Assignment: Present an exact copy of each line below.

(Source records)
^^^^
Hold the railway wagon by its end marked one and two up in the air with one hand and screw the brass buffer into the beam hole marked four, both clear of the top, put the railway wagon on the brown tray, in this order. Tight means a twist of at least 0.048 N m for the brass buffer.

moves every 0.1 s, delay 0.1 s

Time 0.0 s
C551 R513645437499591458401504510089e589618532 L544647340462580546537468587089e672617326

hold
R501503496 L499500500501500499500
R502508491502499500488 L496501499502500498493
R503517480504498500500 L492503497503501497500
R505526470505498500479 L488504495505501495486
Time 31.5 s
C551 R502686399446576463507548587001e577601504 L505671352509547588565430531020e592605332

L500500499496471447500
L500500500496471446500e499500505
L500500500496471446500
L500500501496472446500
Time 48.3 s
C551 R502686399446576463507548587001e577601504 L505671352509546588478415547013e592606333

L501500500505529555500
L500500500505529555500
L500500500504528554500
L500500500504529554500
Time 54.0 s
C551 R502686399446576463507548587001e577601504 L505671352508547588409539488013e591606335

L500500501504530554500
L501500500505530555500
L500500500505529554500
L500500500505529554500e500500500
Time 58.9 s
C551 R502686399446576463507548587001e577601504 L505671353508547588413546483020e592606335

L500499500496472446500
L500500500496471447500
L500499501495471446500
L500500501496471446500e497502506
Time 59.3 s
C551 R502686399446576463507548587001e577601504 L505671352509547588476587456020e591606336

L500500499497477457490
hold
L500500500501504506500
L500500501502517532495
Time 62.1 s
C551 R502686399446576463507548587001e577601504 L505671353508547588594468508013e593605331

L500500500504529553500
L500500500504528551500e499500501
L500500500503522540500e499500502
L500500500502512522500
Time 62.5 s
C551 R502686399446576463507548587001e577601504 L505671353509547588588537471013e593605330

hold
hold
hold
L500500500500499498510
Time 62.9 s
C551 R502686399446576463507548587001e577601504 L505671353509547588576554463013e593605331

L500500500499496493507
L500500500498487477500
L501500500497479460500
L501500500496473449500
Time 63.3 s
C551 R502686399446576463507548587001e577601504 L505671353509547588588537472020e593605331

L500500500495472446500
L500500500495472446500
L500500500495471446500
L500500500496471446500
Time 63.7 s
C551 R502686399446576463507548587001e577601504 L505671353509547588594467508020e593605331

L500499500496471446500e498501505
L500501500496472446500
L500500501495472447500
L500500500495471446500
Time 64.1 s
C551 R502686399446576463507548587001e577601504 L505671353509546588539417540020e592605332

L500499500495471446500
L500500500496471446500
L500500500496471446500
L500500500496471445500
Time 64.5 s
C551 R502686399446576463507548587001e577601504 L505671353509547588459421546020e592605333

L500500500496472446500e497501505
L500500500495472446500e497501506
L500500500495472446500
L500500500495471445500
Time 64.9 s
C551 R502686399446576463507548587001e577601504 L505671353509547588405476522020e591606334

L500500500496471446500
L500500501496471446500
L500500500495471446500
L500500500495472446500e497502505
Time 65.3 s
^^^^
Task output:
Hold the railway wagon by its end marked one and two up in the air with one hand and screw the brass buffer into the beam hole marked four, both clear of the top, put the railway wagon on the brown tray, in this order. Tight means a twist of at least 0.048 N m for the brass buffer.

moves every 0.1 s, delay 0.1 s

Time 0.0 s
C551 R513645437499591458401504510089e589618532 L544647340462580546537468587089e672617326

hold
R501503496 L499500500501500499500
R502508491502499500488 L496501499502500498493
R503517480504498500500 L492503497503501497500
R505526470505498500479 L488504495505501495486
Time 31.5 s
C551 R502686399446576463507548587001e577601504 L505671352509547588565430531020e592605332

L500500499496471447500
L500500500496471446500e499500505
L500500500496471446500
L500500501496472446500
Time 48.3 s
C551 R502686399446576463507548587001e577601504 L505671352509546588478415547013e592606333

L501500500505529555500
L500500500505529555500
L500500500504528554500
L500500500504529554500
Time 54.0 s
C551 R502686399446576463507548587001e577601504 L505671352508547588409539488013e591606335

L500500501504530554500
L501500500505530555500
L500500500505529554500
L500500500505529554500e500500500
Time 58.9 s
C551 R502686399446576463507548587001e577601504 L505671353508547588413546483020e592606335

L500499500496472446500
L500500500496471447500
L500499501495471446500
L500500501496471446500e497502506
Time 59.3 s
C551 R502686399446576463507548587001e577601504 L505671352509547588476587456020e591606336

L500500499497477457490
hold
L500500500501504506500
L500500501502517532495
Time 62.1 s
C551 R502686399446576463507548587001e577601504 L505671353508547588594468508013e593605331

L500500500504529553500
L500500500504528551500e499500501
L500500500503522540500e499500502
L500500500502512522500
Time 62.5 s
C551 R502686399446576463507548587001e577601504 L505671353509547588588537471013e593605330

hold
hold
hold
L500500500500499498510
Time 62.9 s
C551 R502686399446576463507548587001e577601504 L505671353509547588576554463013e593605331

L500500500499496493507
L500500500498487477500
L501500500497479460500
L501500500496473449500
Time 63.3 s
C551 R502686399446576463507548587001e577601504 L505671353509547588588537472020e593605331

L500500500495472446500
L500500500495472446500
L500500500495471446500
L500500500496471446500
Time 63.7 s
C551 R502686399446576463507548587001e577601504 L505671353509547588594467508020e593605331

L500499500496471446500e498501505
L500501500496472446500
L500500501495472447500
L500500500495471446500
Time 64.1 s
C551 R502686399446576463507548587001e577601504 L505671353509546588539417540020e592605332

L500499500495471446500
L500500500496471446500
L500500500496471446500
L500500500496471445500
Time 64.5 s
C551 R502686399446576463507548587001e577601504 L505671353509547588459421546020e592605333

L500500500496472446500e497501505
L500500500495472446500e497501506
L500500500495472446500
L500500500495471445500
Time 64.9 s
C551 R502686399446576463507548587001e577601504 L505671353509547588405476522020e591606334

L500500500496471446500
L500500501496471446500
L500500500495471446500
L500500500495472446500e497502505
Time 65.3 s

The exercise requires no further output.